1. Bespreek de belangrijkste leverfuncties bij de normale mens. Hoe kunnen we de leverfuncties
beoordelen aan de hand van een bloedonderzoek?
De lever heeft een arteriële instroom via de a. hepatica, en een veneuze instroom vanuit de gastro-
intestinale tractus via de v. porta. De uitstroom van het bloed gebeurt via de hepatische venen naar
de v. hepatica inferior naar het rechter atrium.

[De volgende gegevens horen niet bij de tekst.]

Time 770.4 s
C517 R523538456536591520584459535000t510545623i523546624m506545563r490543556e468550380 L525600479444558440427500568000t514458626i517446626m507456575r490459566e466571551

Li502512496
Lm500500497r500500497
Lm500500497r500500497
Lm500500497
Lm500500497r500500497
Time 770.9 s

De lever bestaat uit leverlobuli met een centrale levervene die uitmondt in de v. cava inferior, en op
de hoekpunten (portale venule) een eindtakje van de v. porta, een eindtakje van de a. hepatica en
een galwegje. Hepatocyten verzorgen de klaringsfunctie van het bloed via de sinusoïden die erlangs
lopen.
De zeshoekjes kunnen opgedeeld worden in 3 zones:
1. Zuurstofrijke zone 1: hier gebeurt gluconeogenese en een aantal oxidatieve
processen. Hier gebeurt ook de ureum synthese uit ammonium. minst
gevoelig voor giftige stoffen vanuit de darm.
2. Zone 3: minder zuurstofrijk. Hier gebeurt glycolyse en lipogenese lijdt
onder gemetaboliseerde giftige stoffen en het meest gevoelig voor hypoxie
3. Zone 2 ligt tussen 1 en 3. Overgangszone.

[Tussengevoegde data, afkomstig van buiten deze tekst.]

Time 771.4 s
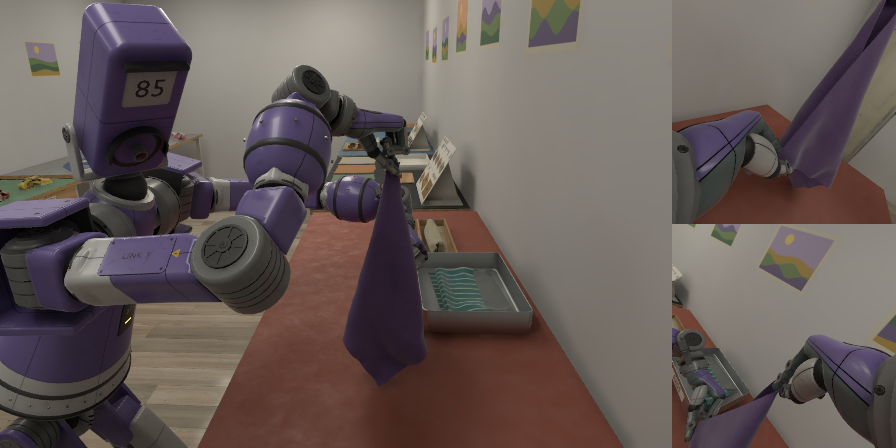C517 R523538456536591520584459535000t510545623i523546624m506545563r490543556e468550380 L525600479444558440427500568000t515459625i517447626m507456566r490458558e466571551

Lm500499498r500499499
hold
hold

De lever is heel erg doorvloeid met bloed van de v. porta en heeft daarom een
belangrijke detoxificatie en klaringsfunctie van toxische stoffen, bacteriën, endotoxines.. afkomstig
uit de GI tractus. De lever is ook verantwoordelijk voor synthese van galzouten en conjugerende
processen in het endoplasmatisch reticulum (ER). Het lichaam is heel spaarzaam met galzouten,
waarbij een belangrijk hergebruik plaatsvindt met reabsorptie uit de GI tractus.
Naast de klaringsfunctie en het galzouten metabolisme, heeft de lever ook een rol in synthese van
belangrijke eiwitten zoals albumine, fibrinogeen, stollingseiwitten… Ook speelt de lever een grote rol
in de glucose huishouding. Het is een belangrijke stapelplaats voor glycogeen. Dit kan aangewend
worden voor vrijstelling van glucose in de circulatie.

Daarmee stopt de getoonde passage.